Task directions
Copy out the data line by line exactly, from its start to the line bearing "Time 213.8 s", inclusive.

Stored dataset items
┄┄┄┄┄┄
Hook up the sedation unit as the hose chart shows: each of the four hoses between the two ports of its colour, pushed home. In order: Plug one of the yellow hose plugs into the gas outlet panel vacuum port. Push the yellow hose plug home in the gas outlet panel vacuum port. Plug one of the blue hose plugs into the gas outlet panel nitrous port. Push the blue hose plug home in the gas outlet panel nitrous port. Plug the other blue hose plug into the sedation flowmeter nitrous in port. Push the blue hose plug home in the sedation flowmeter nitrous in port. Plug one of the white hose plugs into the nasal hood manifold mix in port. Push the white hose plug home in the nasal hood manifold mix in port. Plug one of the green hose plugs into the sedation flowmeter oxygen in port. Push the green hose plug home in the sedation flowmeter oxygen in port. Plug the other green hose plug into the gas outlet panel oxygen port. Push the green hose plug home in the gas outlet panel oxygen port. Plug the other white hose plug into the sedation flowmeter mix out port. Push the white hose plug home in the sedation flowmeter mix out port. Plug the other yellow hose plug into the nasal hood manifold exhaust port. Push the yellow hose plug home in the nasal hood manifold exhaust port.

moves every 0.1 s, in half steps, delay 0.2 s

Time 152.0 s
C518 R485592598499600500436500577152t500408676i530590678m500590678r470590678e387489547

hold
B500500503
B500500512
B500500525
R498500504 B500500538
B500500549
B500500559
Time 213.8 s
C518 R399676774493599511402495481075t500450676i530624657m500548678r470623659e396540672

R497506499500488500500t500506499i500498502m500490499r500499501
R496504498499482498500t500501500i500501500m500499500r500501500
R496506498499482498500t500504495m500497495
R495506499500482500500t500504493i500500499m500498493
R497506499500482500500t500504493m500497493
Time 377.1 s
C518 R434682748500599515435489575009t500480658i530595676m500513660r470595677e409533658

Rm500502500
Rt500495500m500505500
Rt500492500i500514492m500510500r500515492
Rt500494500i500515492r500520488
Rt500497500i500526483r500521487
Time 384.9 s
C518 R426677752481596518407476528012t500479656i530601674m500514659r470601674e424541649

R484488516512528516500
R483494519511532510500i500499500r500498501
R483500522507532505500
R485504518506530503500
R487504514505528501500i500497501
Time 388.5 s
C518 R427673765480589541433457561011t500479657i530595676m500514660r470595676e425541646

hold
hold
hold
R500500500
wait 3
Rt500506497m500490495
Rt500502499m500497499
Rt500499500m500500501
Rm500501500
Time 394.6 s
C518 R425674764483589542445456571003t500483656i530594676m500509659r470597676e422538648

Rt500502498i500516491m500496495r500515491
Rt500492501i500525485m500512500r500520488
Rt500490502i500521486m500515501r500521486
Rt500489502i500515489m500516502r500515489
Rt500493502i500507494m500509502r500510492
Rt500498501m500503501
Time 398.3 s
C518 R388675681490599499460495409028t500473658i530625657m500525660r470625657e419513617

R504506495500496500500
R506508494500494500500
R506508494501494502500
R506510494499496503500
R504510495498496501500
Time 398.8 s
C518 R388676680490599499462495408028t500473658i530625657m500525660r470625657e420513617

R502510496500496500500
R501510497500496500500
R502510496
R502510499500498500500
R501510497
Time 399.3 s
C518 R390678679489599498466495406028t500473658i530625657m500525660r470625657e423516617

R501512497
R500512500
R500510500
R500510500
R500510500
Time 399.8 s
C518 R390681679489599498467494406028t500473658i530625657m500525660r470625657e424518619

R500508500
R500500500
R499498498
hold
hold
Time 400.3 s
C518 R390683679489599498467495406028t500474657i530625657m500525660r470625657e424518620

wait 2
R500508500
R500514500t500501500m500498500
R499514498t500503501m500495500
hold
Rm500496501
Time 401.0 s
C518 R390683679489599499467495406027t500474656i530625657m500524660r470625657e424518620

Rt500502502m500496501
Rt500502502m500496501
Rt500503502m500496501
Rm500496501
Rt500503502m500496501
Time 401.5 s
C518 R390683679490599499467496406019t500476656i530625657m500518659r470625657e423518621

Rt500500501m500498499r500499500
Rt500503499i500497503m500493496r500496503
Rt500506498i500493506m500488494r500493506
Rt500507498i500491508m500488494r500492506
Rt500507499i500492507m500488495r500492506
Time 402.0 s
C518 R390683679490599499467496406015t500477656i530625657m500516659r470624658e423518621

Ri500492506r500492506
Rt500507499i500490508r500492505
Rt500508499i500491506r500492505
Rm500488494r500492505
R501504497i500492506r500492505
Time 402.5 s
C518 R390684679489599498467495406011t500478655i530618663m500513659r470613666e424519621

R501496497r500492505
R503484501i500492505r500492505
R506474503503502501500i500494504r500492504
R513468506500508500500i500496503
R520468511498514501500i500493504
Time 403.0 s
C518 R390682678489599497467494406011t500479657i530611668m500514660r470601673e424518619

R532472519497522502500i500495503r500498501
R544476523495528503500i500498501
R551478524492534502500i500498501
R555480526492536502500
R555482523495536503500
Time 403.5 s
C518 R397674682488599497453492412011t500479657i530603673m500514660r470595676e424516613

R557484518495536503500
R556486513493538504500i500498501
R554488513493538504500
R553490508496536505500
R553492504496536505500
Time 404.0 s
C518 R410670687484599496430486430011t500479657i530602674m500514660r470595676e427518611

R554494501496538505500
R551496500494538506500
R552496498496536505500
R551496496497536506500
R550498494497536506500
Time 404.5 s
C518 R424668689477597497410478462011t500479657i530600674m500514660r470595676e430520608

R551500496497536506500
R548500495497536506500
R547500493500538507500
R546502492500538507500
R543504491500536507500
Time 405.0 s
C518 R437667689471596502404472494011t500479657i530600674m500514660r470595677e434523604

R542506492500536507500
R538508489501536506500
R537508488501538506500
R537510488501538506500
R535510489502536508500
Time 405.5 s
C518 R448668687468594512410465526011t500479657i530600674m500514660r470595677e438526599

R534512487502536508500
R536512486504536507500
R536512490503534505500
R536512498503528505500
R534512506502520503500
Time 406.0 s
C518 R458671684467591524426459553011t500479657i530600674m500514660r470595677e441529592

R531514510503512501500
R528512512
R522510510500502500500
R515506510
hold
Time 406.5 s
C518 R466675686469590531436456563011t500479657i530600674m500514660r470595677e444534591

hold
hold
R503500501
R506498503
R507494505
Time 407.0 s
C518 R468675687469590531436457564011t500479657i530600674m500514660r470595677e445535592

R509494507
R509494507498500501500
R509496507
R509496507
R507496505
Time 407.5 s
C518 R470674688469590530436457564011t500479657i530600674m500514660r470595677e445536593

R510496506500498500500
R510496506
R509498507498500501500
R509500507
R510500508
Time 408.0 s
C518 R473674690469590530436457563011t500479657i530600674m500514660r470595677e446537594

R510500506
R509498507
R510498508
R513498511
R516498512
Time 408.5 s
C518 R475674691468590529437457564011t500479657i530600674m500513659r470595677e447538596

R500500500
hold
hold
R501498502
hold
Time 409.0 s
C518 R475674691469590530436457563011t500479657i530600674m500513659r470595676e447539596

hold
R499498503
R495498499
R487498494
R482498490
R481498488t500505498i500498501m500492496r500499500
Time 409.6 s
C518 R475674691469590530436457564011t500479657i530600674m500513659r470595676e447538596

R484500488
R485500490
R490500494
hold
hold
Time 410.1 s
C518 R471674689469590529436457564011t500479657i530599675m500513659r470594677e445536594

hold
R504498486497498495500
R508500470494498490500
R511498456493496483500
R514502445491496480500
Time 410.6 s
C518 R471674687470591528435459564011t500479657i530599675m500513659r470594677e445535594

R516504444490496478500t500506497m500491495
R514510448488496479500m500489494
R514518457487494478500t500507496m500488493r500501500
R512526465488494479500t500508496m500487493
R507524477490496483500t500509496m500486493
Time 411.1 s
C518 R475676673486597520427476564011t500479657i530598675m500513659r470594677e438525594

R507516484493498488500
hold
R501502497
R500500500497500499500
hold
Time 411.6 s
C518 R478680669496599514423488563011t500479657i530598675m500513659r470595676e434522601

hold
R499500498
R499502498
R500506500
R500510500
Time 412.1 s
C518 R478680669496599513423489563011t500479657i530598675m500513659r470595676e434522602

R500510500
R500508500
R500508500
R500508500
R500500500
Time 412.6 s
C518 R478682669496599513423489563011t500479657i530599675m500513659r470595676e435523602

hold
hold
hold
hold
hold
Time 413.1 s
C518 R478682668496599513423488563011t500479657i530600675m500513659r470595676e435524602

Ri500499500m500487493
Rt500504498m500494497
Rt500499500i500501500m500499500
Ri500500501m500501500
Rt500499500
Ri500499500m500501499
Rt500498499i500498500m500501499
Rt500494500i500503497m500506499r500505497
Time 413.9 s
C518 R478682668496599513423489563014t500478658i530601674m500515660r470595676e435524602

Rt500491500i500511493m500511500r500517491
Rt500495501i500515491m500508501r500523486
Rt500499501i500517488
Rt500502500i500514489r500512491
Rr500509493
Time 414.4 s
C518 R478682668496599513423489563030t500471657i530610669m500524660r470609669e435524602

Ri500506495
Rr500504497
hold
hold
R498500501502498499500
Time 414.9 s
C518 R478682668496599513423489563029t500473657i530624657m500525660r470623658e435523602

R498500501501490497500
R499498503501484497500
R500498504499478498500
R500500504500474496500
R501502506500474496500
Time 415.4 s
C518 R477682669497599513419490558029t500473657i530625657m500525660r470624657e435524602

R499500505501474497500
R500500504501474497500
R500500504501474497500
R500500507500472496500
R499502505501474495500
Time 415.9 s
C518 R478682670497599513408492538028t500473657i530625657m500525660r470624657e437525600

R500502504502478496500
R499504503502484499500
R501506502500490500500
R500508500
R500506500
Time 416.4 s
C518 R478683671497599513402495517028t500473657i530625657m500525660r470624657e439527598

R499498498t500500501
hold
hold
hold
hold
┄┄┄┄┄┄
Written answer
Hook up the sedation unit as the hose chart shows: each of the four hoses between the two ports of its colour, pushed home. In order: Plug one of the yellow hose plugs into the gas outlet panel vacuum port. Push the yellow hose plug home in the gas outlet panel vacuum port. Plug one of the blue hose plugs into the gas outlet panel nitrous port. Push the blue hose plug home in the gas outlet panel nitrous port. Plug the other blue hose plug into the sedation flowmeter nitrous in port. Push the blue hose plug home in the sedation flowmeter nitrous in port. Plug one of the white hose plugs into the nasal hood manifold mix in port. Push the white hose plug home in the nasal hood manifold mix in port. Plug one of the green hose plugs into the sedation flowmeter oxygen in port. Push the green hose plug home in the sedation flowmeter oxygen in port. Plug the other green hose plug into the gas outlet panel oxygen port. Push the green hose plug home in the gas outlet panel oxygen port. Plug the other white hose plug into the sedation flowmeter mix out port. Push the white hose plug home in the sedation flowmeter mix out port. Plug the other yellow hose plug into the nasal hood manifold exhaust port. Push the yellow hose plug home in the nasal hood manifold exhaust port.

moves every 0.1 s, in half steps, delay 0.2 s

Time 152.0 s
C518 R485592598499600500436500577152t500408676i530590678m500590678r470590678e387489547

hold
B500500503
B500500512
B500500525
R498500504 B500500538
B500500549
B500500559
Time 213.8 s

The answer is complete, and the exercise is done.